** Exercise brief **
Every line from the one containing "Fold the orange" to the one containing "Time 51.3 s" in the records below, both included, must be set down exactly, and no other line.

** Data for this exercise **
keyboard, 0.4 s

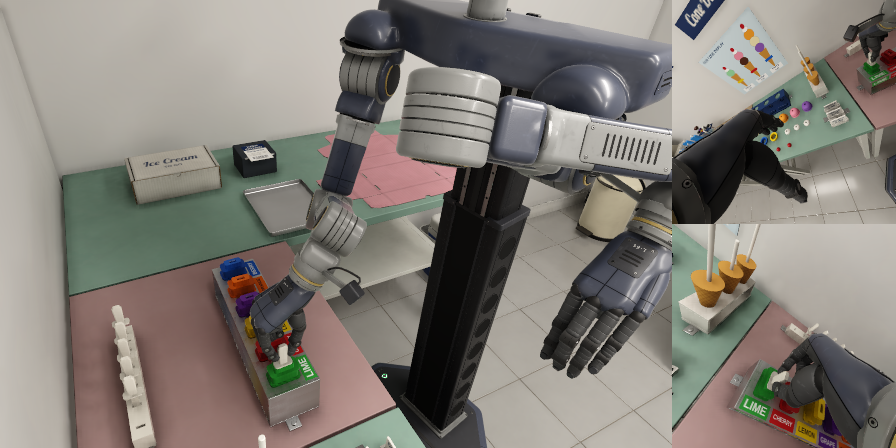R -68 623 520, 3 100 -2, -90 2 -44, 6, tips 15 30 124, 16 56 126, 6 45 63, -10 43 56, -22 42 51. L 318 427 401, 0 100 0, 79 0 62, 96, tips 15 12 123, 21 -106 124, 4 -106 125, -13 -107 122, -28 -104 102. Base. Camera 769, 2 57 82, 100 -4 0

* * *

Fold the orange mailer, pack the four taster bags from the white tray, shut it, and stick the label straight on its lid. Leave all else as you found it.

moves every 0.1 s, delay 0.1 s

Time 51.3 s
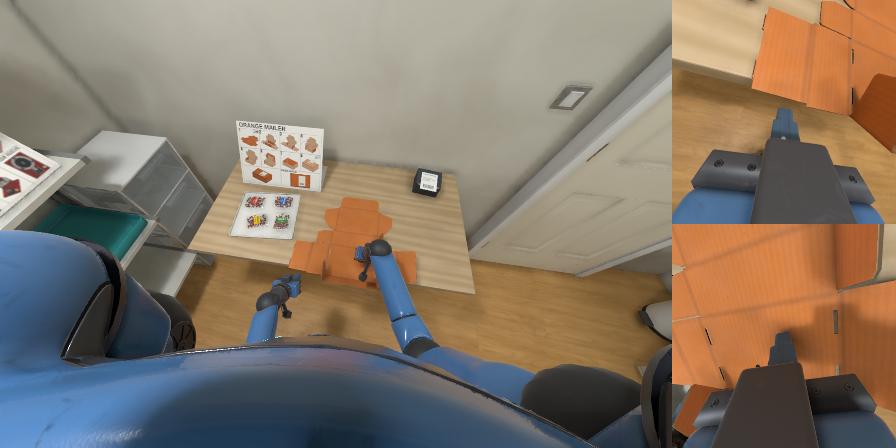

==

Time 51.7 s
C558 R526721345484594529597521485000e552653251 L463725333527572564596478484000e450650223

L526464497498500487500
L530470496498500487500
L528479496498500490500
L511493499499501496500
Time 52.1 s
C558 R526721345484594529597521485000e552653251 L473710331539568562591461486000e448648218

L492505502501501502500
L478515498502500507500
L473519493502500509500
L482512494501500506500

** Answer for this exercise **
Fold the orange mailer, pack the four taster bags from the white tray, shut it, and stick the label straight on its lid. Leave all else as you found it.

moves every 0.1 s, delay 0.1 s

Time 51.3 s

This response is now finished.